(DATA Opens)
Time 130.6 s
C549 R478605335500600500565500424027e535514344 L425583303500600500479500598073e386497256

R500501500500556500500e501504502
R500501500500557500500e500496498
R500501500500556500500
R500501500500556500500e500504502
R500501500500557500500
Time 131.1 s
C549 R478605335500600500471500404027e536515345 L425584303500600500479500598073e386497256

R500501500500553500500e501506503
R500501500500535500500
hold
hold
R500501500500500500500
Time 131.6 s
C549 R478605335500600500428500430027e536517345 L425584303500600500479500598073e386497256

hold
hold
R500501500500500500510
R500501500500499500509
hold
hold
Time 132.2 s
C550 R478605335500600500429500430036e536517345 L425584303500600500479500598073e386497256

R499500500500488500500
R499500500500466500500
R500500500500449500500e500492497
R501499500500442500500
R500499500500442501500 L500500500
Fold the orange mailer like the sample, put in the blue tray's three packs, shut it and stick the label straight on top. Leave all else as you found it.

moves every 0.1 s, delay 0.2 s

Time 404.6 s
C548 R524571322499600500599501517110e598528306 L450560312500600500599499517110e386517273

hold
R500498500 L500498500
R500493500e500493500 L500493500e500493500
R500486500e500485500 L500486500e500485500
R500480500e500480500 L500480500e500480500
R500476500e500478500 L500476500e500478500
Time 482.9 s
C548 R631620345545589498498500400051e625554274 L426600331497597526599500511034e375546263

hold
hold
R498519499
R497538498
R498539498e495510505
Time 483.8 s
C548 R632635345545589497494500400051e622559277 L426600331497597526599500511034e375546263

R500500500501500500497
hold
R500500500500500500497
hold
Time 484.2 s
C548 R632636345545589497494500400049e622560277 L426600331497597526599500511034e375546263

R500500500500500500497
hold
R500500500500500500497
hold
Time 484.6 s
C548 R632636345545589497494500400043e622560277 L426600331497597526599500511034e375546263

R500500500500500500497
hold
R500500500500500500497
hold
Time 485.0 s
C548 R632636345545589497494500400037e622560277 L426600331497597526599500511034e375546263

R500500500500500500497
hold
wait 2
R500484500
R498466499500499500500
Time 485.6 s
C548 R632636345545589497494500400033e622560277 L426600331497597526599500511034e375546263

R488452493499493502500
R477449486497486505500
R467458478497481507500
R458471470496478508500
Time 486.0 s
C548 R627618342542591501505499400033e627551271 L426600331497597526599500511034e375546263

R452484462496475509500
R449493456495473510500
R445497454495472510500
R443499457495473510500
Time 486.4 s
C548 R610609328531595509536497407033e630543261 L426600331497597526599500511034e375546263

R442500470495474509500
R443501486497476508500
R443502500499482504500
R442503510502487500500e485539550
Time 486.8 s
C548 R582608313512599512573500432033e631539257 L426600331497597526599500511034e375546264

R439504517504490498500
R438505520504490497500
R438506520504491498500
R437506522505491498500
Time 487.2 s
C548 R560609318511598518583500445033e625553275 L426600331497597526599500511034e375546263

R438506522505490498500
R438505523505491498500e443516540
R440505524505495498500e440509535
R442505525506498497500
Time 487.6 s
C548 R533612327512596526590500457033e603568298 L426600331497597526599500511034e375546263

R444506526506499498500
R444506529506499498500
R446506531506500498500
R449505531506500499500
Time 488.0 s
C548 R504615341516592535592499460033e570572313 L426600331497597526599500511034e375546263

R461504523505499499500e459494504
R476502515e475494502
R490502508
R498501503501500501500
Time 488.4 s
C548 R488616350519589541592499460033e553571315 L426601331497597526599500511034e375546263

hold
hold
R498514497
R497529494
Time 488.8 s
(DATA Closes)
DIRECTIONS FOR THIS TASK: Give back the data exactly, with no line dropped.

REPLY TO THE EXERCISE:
Time 130.6 s
C549 R478605335500600500565500424027e535514344 L425583303500600500479500598073e386497256

R500501500500556500500e501504502
R500501500500557500500e500496498
R500501500500556500500
R500501500500556500500e500504502
R500501500500557500500
Time 131.1 s
C549 R478605335500600500471500404027e536515345 L425584303500600500479500598073e386497256

R500501500500553500500e501506503
R500501500500535500500
hold
hold
R500501500500500500500
Time 131.6 s
C549 R478605335500600500428500430027e536517345 L425584303500600500479500598073e386497256

hold
hold
R500501500500500500510
R500501500500499500509
hold
hold
Time 132.2 s
C550 R478605335500600500429500430036e536517345 L425584303500600500479500598073e386497256

R499500500500488500500
R499500500500466500500
R500500500500449500500e500492497
R501499500500442500500
R500499500500442501500 L500500500
Fold the orange mailer like the sample, put in the blue tray's three packs, shut it and stick the label straight on top. Leave all else as you found it.

moves every 0.1 s, delay 0.2 s

Time 404.6 s
C548 R524571322499600500599501517110e598528306 L450560312500600500599499517110e386517273

hold
R500498500 L500498500
R500493500e500493500 L500493500e500493500
R500486500e500485500 L500486500e500485500
R500480500e500480500 L500480500e500480500
R500476500e500478500 L500476500e500478500
Time 482.9 s
C548 R631620345545589498498500400051e625554274 L426600331497597526599500511034e375546263

hold
hold
R498519499
R497538498
R498539498e495510505
Time 483.8 s
C548 R632635345545589497494500400051e622559277 L426600331497597526599500511034e375546263

R500500500501500500497
hold
R500500500500500500497
hold
Time 484.2 s
C548 R632636345545589497494500400049e622560277 L426600331497597526599500511034e375546263

R500500500500500500497
hold
R500500500500500500497
hold
Time 484.6 s
C548 R632636345545589497494500400043e622560277 L426600331497597526599500511034e375546263

R500500500500500500497
hold
R500500500500500500497
hold
Time 485.0 s
C548 R632636345545589497494500400037e622560277 L426600331497597526599500511034e375546263

R500500500500500500497
hold
wait 2
R500484500
R498466499500499500500
Time 485.6 s
C548 R632636345545589497494500400033e622560277 L426600331497597526599500511034e375546263

R488452493499493502500
R477449486497486505500
R467458478497481507500
R458471470496478508500
Time 486.0 s
C548 R627618342542591501505499400033e627551271 L426600331497597526599500511034e375546263

R452484462496475509500
R449493456495473510500
R445497454495472510500
R443499457495473510500
Time 486.4 s
C548 R610609328531595509536497407033e630543261 L426600331497597526599500511034e375546263

R442500470495474509500
R443501486497476508500
R443502500499482504500
R442503510502487500500e485539550
Time 486.8 s
C548 R582608313512599512573500432033e631539257 L426600331497597526599500511034e375546264

R439504517504490498500
R438505520504490497500
R438506520504491498500
R437506522505491498500
Time 487.2 s
C548 R560609318511598518583500445033e625553275 L426600331497597526599500511034e375546263

R438506522505490498500
R438505523505491498500e443516540
R440505524505495498500e440509535
R442505525506498497500
Time 487.6 s
C548 R533612327512596526590500457033e603568298 L426600331497597526599500511034e375546263

R444506526506499498500
R444506529506499498500
R446506531506500498500
R449505531506500499500
Time 488.0 s
C548 R504615341516592535592499460033e570572313 L426600331497597526599500511034e375546263

R461504523505499499500e459494504
R476502515e475494502
R490502508
R498501503501500501500
Time 488.4 s
C548 R488616350519589541592499460033e553571315 L426601331497597526599500511034e375546263

hold
hold
R498514497
R497529494
Time 488.8 s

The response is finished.